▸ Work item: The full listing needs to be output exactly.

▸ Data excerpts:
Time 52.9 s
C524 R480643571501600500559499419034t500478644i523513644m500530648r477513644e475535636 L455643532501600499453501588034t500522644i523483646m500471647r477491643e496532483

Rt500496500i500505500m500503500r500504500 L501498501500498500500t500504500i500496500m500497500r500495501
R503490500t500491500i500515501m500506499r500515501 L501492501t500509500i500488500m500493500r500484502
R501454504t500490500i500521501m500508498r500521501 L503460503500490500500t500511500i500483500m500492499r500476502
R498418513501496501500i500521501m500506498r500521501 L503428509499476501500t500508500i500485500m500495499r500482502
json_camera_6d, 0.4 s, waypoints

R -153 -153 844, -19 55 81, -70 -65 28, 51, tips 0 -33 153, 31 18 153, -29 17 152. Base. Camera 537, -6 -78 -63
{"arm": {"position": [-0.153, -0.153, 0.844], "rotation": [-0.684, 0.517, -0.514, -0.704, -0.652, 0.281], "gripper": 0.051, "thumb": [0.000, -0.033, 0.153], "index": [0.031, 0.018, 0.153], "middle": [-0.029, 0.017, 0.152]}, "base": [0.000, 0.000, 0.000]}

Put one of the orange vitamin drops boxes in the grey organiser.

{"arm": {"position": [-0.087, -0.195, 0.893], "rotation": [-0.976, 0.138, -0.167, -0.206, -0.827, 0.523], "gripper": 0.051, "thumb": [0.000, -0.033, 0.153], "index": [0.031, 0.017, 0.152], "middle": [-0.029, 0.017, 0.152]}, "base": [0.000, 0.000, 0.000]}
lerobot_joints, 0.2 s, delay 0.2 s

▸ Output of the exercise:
Time 52.9 s
C524 R480643571501600500559499419034t500478644i523513644m500530648r477513644e475535636 L455643532501600499453501588034t500522644i523483646m500471647r477491643e496532483

Rt500496500i500505500m500503500r500504500 L501498501500498500500t500504500i500496500m500497500r500495501
R503490500t500491500i500515501m500506499r500515501 L501492501t500509500i500488500m500493500r500484502
R501454504t500490500i500521501m500508498r500521501 L503460503500490500500t500511500i500483500m500492499r500476502
R498418513501496501500i500521501m500506498r500521501 L503428509499476501500t500508500i500485500m500495499r500482502
json_camera_6d, 0.4 s, waypoints

R -153 -153 844, -19 55 81, -70 -65 28, 51, tips 0 -33 153, 31 18 153, -29 17 152. Base. Camera 537, -6 -78 -63
{"arm": {"position": [-0.153, -0.153, 0.844], "rotation": [-0.684, 0.517, -0.514, -0.704, -0.652, 0.281], "gripper": 0.051, "thumb": [0.000, -0.033, 0.153], "index": [0.031, 0.018, 0.153], "middle": [-0.029, 0.017, 0.152]}, "base": [0.000, 0.000, 0.000]}

Put one of the orange vitamin drops boxes in the grey organiser.

{"arm": {"position": [-0.087, -0.195, 0.893], "rotation": [-0.976, 0.138, -0.167, -0.206, -0.827, 0.523], "gripper": 0.051, "thumb": [0.000, -0.033, 0.153], "index": [0.031, 0.017, 0.152], "middle": [-0.029, 0.017, 0.152]}, "base": [0.000, 0.000, 0.000]}
lerobot_joints, 0.2 s, delay 0.2 s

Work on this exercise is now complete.